До и во время - Владимир Шаров
Шрифт:
Интервал:
Закладка:
Я ухватился за этих людей, стал о них думать, стал хотеть их сохранить, когда понял, что я так же оставлен и Богом и людьми, как они, и просто не мог больше быть один. Только когда Бог уравнял нас в одиночестве и брошенности, только когда Он свел меня вниз, к ним, я про них вспомнил и сказал, что они мои братья. Но и тогда братьями их не чувствовал, только умом это понимал, а так считал себя выше, долго пытался и писать их тоже как бы сверху, хотя Господь и поставил нас вровень. Я говорил себе, что я старший среди равных, что я — как старший брат: отец умер и я в семье, роде заступаю на его место. Я, конечно же, был не готов смешаться с ними, только хотел, как поводырь, повести их к свету, чтобы Бог их увидел и пожалел. То есть я думал, что я один знаю, где свет, один знаю, что Бог есть.
Собственно говоря, во мне тогда так многое поменялось, что я уже не понимал и не помнил, почему раньше я не видел, что новый «Синодик» и есть моя работа, то, для чего я сюда попал, может быть, то, ради чего я вообще существовал на свете. А мои прежние поминальные списки — только подготовка, только репетиция, ученичество. И еще: мне сразу открылось, что будет дальше, моя роль, что мне дано, вернее, что позволено будет сделать и что из этого может произойти, я вообще вдруг очень отчетливо увидел весь путь; только не знал, смогу я хоть кого-нибудь исцелить или нет. Но следствия того и другого были мне ясны. Я видел все очень холодно и ясно: это как в поздний осенний день, когда уже нет листьев, все прозрачно и голо, скоро зима, снег; тепла, бабьего лета больше не будет, оно в прошлом, видно очень-очень далеко, нет ни иллюзий, ни надежд — только смирение, потому что ничего не изменить.

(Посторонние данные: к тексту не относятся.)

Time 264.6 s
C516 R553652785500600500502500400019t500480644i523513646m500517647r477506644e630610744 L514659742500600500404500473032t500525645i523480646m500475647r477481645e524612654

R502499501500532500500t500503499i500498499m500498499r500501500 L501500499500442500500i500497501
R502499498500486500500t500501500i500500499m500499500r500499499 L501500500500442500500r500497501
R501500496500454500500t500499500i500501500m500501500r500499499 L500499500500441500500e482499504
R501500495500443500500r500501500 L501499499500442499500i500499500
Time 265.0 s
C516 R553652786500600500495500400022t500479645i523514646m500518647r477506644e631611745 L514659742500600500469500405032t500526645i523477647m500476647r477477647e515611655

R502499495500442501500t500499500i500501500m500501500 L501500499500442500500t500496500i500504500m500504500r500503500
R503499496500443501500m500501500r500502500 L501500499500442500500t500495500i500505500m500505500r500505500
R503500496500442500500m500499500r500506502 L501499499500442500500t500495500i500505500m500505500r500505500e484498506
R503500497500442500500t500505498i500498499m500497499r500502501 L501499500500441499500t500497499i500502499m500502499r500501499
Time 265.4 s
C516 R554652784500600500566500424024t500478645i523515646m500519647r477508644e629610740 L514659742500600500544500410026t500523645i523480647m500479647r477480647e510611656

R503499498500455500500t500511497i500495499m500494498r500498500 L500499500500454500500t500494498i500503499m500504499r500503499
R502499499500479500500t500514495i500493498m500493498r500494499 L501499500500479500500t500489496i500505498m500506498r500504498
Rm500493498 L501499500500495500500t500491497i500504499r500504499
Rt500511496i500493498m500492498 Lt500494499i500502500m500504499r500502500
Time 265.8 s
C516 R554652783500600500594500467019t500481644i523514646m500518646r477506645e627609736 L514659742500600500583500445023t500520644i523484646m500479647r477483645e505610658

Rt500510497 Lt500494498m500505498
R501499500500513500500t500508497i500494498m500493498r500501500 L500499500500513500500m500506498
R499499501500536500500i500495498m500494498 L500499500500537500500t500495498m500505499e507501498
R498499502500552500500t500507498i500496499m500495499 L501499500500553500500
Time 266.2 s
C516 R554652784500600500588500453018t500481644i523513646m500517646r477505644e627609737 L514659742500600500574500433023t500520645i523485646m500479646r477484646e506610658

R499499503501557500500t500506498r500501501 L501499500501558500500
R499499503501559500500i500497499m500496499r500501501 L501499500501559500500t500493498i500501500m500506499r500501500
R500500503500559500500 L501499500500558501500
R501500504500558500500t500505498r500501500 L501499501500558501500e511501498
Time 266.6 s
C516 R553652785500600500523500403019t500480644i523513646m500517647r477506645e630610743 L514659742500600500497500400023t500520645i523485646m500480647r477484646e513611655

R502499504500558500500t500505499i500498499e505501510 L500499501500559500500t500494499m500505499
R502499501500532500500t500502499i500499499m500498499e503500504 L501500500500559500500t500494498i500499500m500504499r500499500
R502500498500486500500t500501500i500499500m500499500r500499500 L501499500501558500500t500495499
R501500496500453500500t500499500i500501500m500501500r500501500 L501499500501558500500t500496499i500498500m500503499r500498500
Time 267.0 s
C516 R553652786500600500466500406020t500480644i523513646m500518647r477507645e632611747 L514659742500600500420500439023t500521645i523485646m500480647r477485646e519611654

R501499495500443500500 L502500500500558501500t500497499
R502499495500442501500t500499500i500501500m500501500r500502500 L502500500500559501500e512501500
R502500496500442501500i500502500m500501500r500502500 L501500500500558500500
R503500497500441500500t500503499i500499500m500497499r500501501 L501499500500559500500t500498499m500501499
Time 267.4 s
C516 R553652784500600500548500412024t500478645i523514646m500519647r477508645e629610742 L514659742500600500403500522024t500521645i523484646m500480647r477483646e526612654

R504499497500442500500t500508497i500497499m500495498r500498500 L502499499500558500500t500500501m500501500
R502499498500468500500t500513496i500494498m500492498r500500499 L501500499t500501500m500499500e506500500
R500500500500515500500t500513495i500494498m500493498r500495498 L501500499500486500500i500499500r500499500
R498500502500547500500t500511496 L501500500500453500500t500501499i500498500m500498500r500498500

Мне кажется, что мой тогдашний взгляд на мир был близок к тому, как смотрит на него Господь. Он почти до безнадежности отдалился от созданного Им человеческого рода и теперь часто думал о нем целиком, от начала и до конца. К человеку Он охладел, ушла любовь, тепло, которые долго, очень долго мешали Ему нас разглядеть. Он очень нас любил, все мы были Его детьми, детьми Божьими, и Он нас прощал, был к нам добр, нежен, главное, снисходителен, Он долго умел себя убедить, что мы все еще дети и какой же может быть спрос с детей. Теперь это ушло, Он устал от нас, понял, что мы взрослые и ничего не исправишь. Взгляд Его на нас все больше повторял взгляд врачей, мы стали для Него разновидностями болезней, как бы паноптикумом, собранием самых разных отклонений, нарушений, уродств.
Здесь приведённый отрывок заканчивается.